M. BARROSO, S/C de Tenerife
Aunque de aspecto frágil, Katiuska Padrón y Díaz Flores es una cantante tinerfeña con una fortaleza inquebrantable, cuyo principal cualidad ha sido desarrollar una carera musical por méritos propios.
La intérprete, nacida en La Laguna, de padre herreño y madre tinerfeña, ha cosechado un gran éxito a su regreso al Archipiélago tras un largo período de ausencia. La pasada semana actuó en el Casino herreño y en la Parroquia de la Concepción de Valverde, donde cantó piezas de gospel americano. Unos días antes también hizo lo propio en la Basílica de La Candelaria y el Cristo de Tacoronte. Katiuska presume de ser la primera mujer autorizada para interpretar este género espiritual en estos tres templos católicos isleños.

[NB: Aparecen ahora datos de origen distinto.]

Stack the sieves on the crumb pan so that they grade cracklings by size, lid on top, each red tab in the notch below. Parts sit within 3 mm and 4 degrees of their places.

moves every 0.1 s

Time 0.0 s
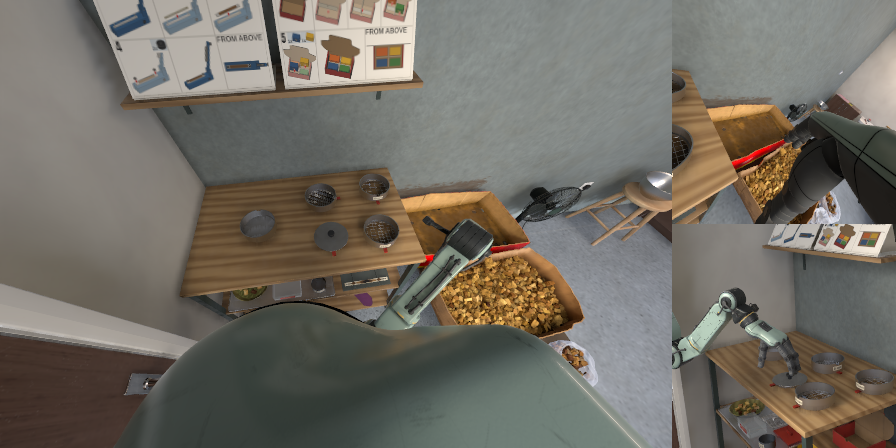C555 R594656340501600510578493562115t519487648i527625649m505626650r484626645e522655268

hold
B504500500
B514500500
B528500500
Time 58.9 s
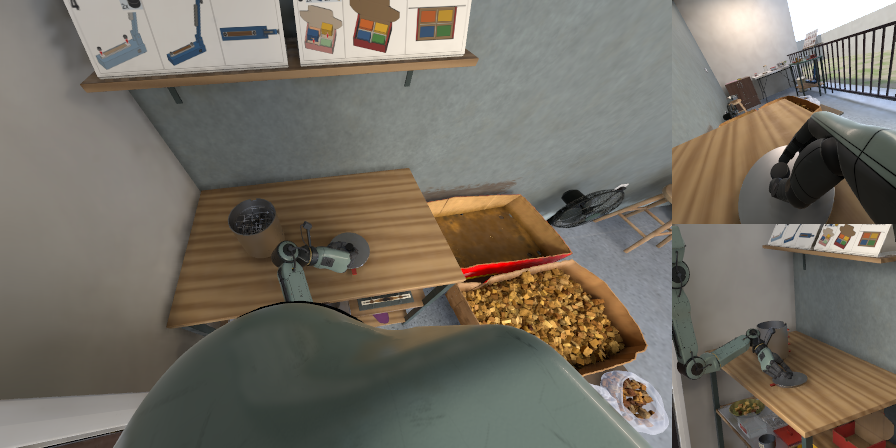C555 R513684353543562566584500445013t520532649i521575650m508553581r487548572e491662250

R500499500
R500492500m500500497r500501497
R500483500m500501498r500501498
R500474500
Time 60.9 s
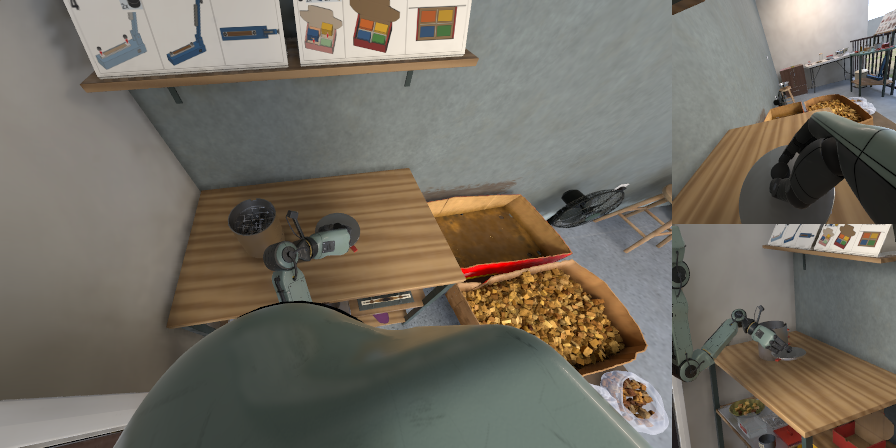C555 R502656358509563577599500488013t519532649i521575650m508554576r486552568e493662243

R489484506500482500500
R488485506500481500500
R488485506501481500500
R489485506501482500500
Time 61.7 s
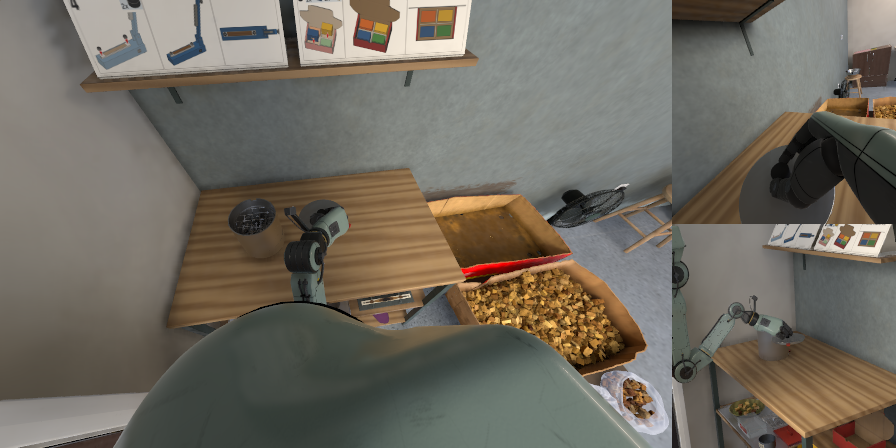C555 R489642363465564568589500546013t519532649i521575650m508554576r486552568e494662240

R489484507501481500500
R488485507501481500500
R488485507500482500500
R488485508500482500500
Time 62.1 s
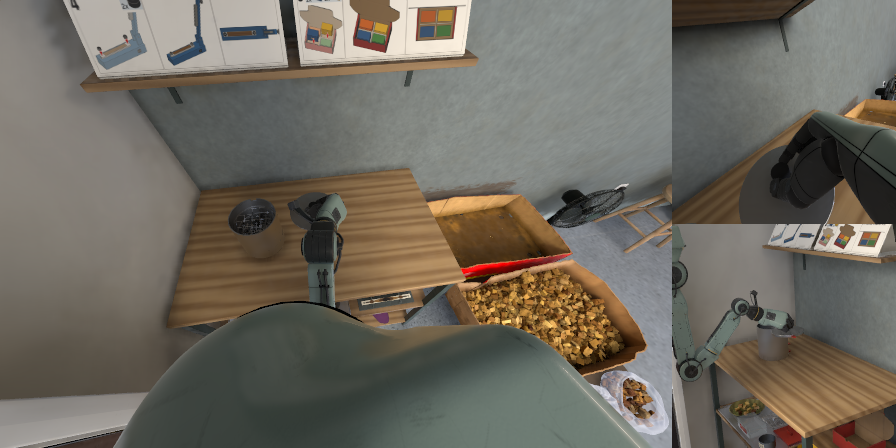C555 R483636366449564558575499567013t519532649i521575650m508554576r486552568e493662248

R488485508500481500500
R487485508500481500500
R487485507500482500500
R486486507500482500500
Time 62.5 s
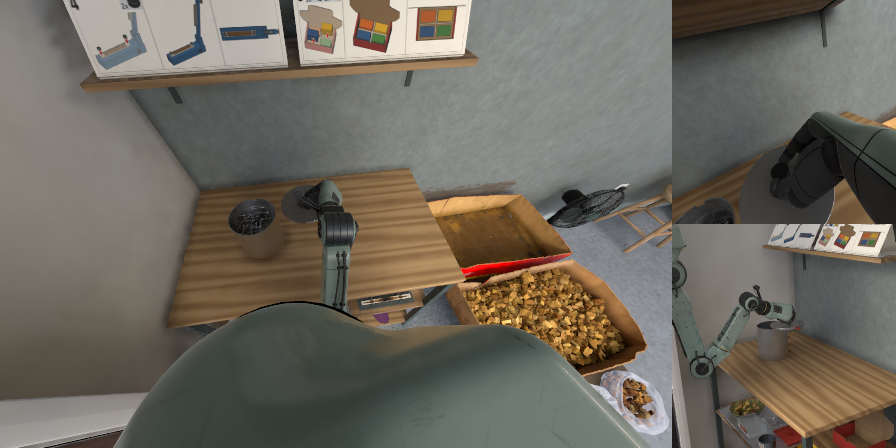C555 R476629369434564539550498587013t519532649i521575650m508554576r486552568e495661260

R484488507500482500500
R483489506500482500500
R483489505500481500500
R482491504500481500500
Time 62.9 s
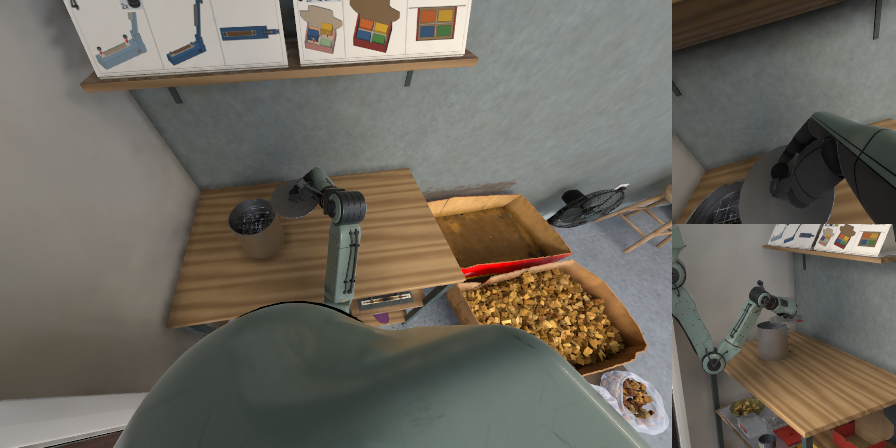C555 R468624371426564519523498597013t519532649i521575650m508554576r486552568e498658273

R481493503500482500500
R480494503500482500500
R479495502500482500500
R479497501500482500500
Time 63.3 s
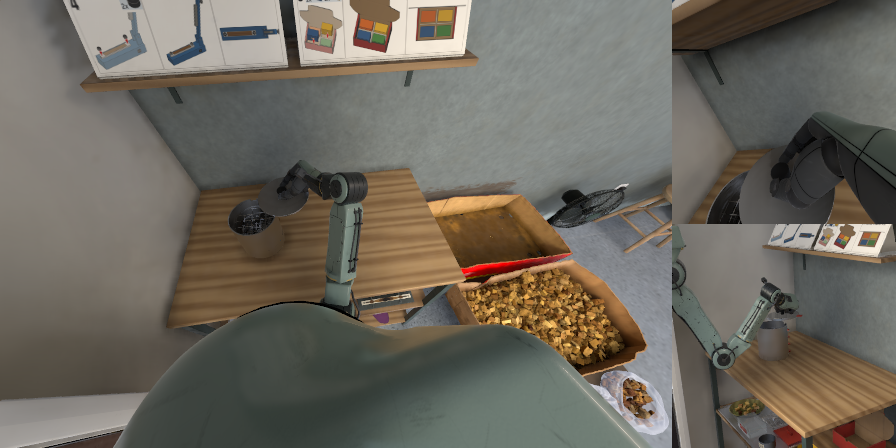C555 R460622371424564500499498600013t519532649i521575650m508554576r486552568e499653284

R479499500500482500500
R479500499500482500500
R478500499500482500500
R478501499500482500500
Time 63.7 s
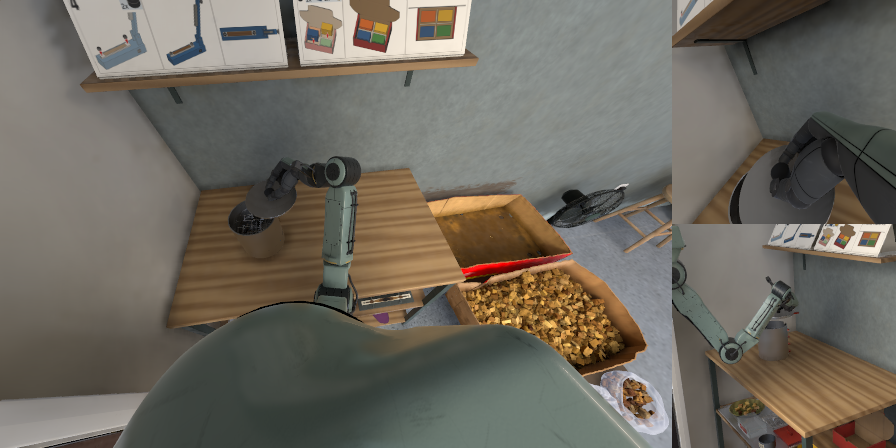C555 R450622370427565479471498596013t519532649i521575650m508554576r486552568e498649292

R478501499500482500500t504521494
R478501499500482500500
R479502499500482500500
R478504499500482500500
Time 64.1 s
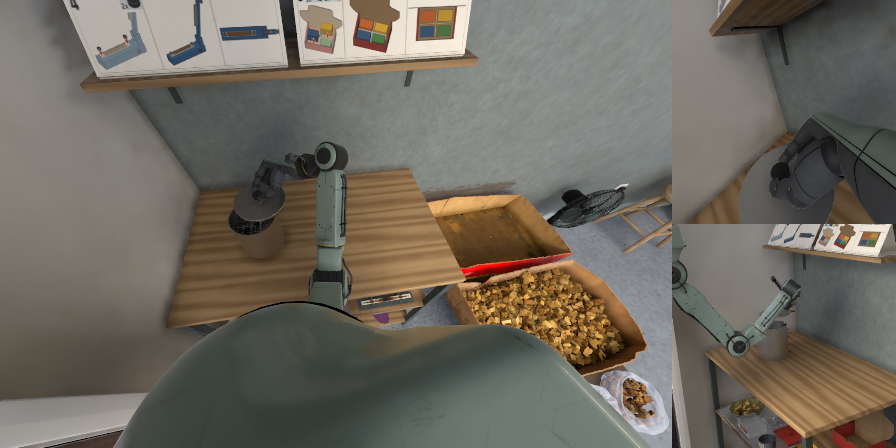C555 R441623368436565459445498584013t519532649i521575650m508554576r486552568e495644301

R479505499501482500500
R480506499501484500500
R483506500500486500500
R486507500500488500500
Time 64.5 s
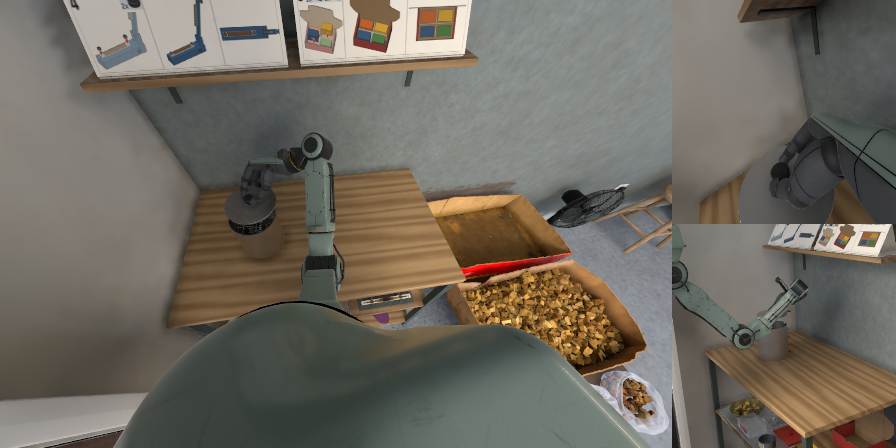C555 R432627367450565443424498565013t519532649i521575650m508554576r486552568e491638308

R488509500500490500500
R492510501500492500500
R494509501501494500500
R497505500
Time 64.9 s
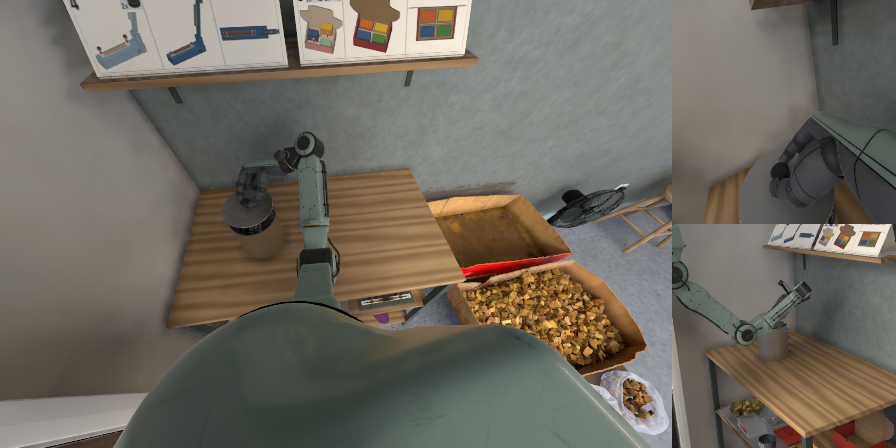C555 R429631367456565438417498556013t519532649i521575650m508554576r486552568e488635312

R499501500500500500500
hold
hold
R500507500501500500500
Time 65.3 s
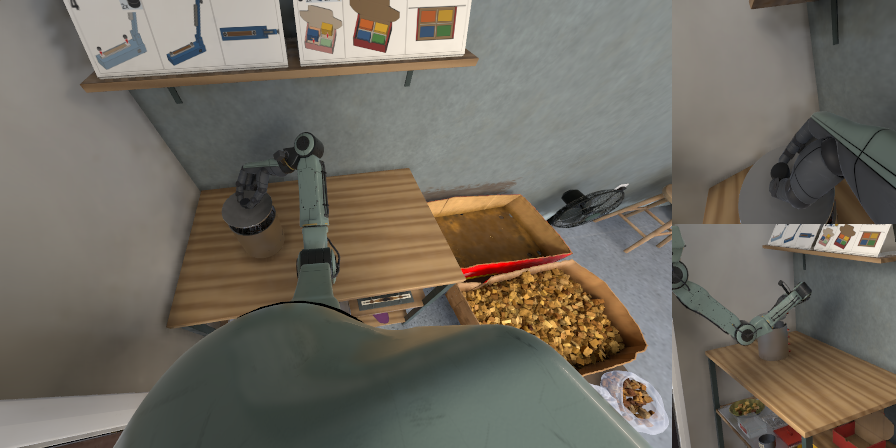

Su afición por la música comenzó cuando aún era una niña y su primer contrato como profesional llegó a los 16 años. Autodidacta por naturaleza, la cantante ha una prodigiosa voz, con la que ha interpretado diversos géneros. Especialmente gospel, jazz, blues, rock y big band, de los años cuarenta y cincuenta.
Esta soprano ha trabajado junto a intérpretes de la talla de Michael Bublé, Manhathan Transfer y Albano o el reconocido músico de jazz Pat Methiny, con el que se encuentra estos días de gira por Cataluña.
Katiuska desarrolló su carrera musical en Estados Unidos, donde fue designada por la casa de discos EPE como la mejor intérprete femenina de las canciones de Elvis Presley. Ha actuado en numerosos países junto a las mejores bandas que rinden tributo al "rey del rock and roll", al que considera su mentor.
A pesar de los reconocimientos internacionales, esta artista siempre tuvo el sueño de triunfar en las islas, y a pesar de que lo intentó en más de una ocasión. ha sido en esta última visita cuando su nombre ha empezado a sonar con fuerza.
"Me siento abrumada por la cantidad de felicitaciones que he recibido, entre ellas las de los dos obispos de Canarias y el presidente del Gobierno, Paulino Rivero. La verdad es que me siento feliz", declaró emocionada.
Katiuska, que vive a medio camino entre Hawaii y Roma, donde cumple con numerosos compromisos profesionales en diversos shows, así como en la televisión italiana, admite con cierto pesar: "Es triste que valoren mi música en todos los sitios menos en el lugar que me vio nacer. Mi voz es mi embajadora ante el mundo. Nací para cantar y si no lo hago no vivo", afirmó la joven.
Entre sus próximos compromisos se encuentra la publicación de su primer disco, "Kaiuska", en el que lleva a cabo una novedosa fusión entre lírica y pop.
Otro de los proyectos para los próximos meses que le hace mayor ilusión es su actuación ante el Papa Benedicto XVI para el que cantará en el Vaticano.